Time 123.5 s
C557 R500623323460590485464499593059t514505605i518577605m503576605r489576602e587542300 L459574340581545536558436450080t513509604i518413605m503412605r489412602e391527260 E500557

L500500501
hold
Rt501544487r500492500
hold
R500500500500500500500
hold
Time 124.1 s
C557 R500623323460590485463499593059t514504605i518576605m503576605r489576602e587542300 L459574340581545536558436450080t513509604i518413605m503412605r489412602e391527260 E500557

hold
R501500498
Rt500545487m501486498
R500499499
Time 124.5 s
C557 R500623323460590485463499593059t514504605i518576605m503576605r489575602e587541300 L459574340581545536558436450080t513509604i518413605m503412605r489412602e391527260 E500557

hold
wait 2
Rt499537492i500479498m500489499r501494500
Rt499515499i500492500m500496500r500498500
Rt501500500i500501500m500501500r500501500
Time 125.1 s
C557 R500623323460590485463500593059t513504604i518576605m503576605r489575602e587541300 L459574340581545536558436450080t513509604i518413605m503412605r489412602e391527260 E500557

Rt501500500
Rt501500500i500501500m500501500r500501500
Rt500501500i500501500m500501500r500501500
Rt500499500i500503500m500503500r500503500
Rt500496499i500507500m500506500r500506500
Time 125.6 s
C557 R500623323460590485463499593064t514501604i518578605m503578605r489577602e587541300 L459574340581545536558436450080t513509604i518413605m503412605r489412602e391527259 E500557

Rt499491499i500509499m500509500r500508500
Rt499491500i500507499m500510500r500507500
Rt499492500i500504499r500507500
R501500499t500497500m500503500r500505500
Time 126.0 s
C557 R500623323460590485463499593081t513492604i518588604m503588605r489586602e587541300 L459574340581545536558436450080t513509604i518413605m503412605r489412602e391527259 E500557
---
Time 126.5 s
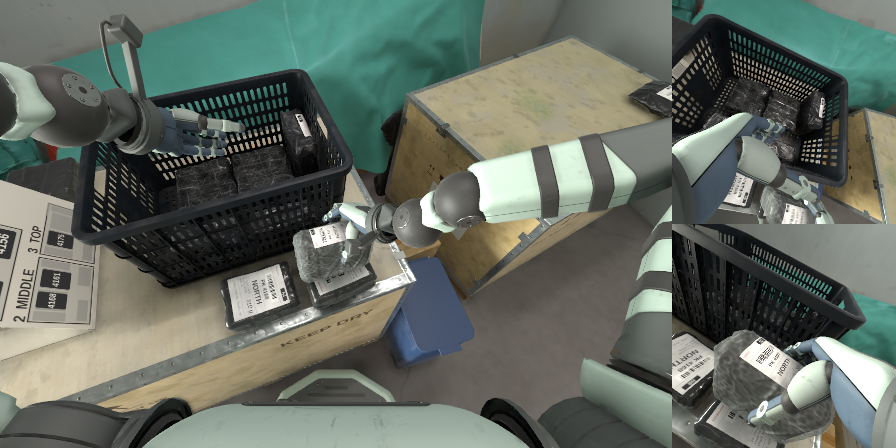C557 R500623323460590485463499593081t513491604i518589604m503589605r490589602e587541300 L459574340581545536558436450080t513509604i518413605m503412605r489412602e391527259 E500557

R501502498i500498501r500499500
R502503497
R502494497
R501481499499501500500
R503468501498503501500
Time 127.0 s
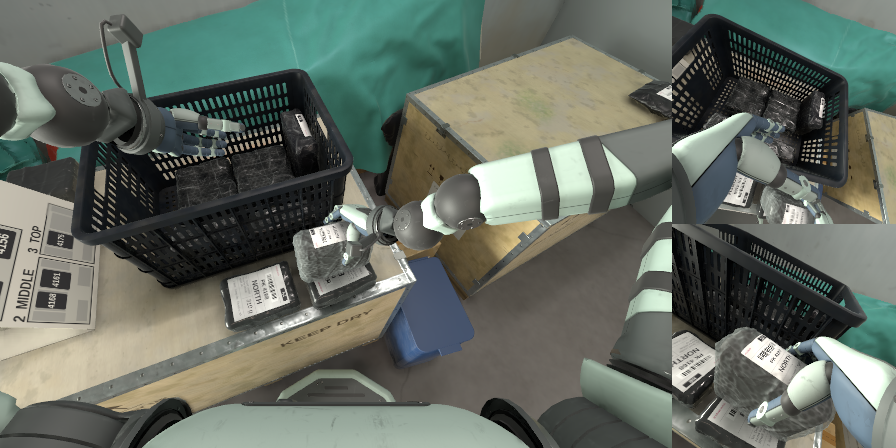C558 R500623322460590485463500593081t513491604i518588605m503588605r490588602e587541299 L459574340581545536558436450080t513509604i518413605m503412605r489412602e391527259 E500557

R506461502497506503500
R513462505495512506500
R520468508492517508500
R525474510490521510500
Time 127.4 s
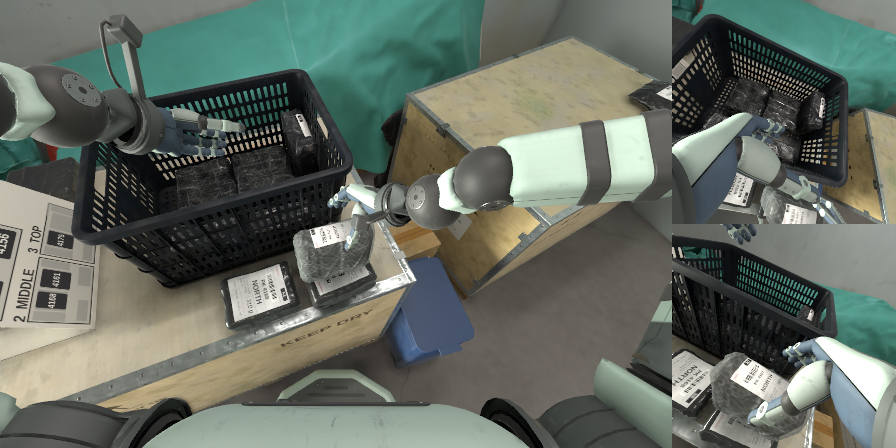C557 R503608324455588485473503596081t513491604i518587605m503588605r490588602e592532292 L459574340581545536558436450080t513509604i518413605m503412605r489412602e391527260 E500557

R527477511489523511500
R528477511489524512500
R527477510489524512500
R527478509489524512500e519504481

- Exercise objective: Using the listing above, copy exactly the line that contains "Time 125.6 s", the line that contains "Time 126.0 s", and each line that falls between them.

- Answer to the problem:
Time 125.6 s
C557 R500623323460590485463499593064t514501604i518578605m503578605r489577602e587541300 L459574340581545536558436450080t513509604i518413605m503412605r489412602e391527259 E500557

Rt499491499i500509499m500509500r500508500
Rt499491500i500507499m500510500r500507500
Rt499492500i500504499r500507500
R501500499t500497500m500503500r500505500
Time 126.0 s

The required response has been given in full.